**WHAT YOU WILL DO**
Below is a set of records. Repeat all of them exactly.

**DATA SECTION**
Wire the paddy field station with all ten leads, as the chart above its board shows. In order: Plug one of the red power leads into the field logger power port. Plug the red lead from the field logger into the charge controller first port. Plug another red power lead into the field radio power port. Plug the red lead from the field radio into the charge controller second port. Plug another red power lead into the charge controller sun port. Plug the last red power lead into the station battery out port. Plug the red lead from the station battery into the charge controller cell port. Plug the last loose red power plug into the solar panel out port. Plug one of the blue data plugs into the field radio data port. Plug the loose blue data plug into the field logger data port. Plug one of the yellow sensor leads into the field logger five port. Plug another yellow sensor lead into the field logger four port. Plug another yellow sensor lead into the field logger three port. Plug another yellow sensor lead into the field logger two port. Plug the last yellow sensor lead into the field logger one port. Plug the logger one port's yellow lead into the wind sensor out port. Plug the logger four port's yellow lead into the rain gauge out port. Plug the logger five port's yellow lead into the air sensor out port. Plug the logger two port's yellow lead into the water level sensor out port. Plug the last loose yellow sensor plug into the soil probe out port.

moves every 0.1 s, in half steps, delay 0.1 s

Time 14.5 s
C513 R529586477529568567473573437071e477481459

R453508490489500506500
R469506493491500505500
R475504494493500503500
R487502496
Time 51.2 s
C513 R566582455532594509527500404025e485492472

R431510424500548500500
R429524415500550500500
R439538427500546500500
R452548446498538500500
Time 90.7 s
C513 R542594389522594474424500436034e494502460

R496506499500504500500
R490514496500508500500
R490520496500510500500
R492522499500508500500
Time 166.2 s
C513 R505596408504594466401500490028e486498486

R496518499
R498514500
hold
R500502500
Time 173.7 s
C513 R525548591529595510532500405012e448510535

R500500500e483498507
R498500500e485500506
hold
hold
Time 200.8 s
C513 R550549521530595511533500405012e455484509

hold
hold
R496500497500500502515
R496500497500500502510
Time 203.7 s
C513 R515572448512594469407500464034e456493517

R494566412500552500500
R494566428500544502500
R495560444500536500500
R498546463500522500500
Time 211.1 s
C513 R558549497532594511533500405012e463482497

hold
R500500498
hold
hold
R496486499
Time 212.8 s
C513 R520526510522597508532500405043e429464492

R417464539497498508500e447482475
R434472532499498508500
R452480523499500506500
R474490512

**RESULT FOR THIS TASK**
Wire the paddy field station with all ten leads, as the chart above its board shows. In order: Plug one of the red power leads into the field logger power port. Plug the red lead from the field logger into the charge controller first port. Plug another red power lead into the field radio power port. Plug the red lead from the field radio into the charge controller second port. Plug another red power lead into the charge controller sun port. Plug the last red power lead into the station battery out port. Plug the red lead from the station battery into the charge controller cell port. Plug the last loose red power plug into the solar panel out port. Plug one of the blue data plugs into the field radio data port. Plug the loose blue data plug into the field logger data port. Plug one of the yellow sensor leads into the field logger five port. Plug another yellow sensor lead into the field logger four port. Plug another yellow sensor lead into the field logger three port. Plug another yellow sensor lead into the field logger two port. Plug the last yellow sensor lead into the field logger one port. Plug the logger one port's yellow lead into the wind sensor out port. Plug the logger four port's yellow lead into the rain gauge out port. Plug the logger five port's yellow lead into the air sensor out port. Plug the logger two port's yellow lead into the water level sensor out port. Plug the last loose yellow sensor plug into the soil probe out port.

moves every 0.1 s, in half steps, delay 0.1 s

Time 14.5 s
C513 R529586477529568567473573437071e477481459

R453508490489500506500
R469506493491500505500
R475504494493500503500
R487502496
Time 51.2 s
C513 R566582455532594509527500404025e485492472

R431510424500548500500
R429524415500550500500
R439538427500546500500
R452548446498538500500
Time 90.7 s
C513 R542594389522594474424500436034e494502460

R496506499500504500500
R490514496500508500500
R490520496500510500500
R492522499500508500500
Time 166.2 s
C513 R505596408504594466401500490028e486498486

R496518499
R498514500
hold
R500502500
Time 173.7 s
C513 R525548591529595510532500405012e448510535

R500500500e483498507
R498500500e485500506
hold
hold
Time 200.8 s
C513 R550549521530595511533500405012e455484509

hold
hold
R496500497500500502515
R496500497500500502510
Time 203.7 s
C513 R515572448512594469407500464034e456493517

R494566412500552500500
R494566428500544502500
R495560444500536500500
R498546463500522500500
Time 211.1 s
C513 R558549497532594511533500405012e463482497

hold
R500500498
hold
hold
R496486499
Time 212.8 s
C513 R520526510522597508532500405043e429464492

R417464539497498508500e447482475
R434472532499498508500
R452480523499500506500
R474490512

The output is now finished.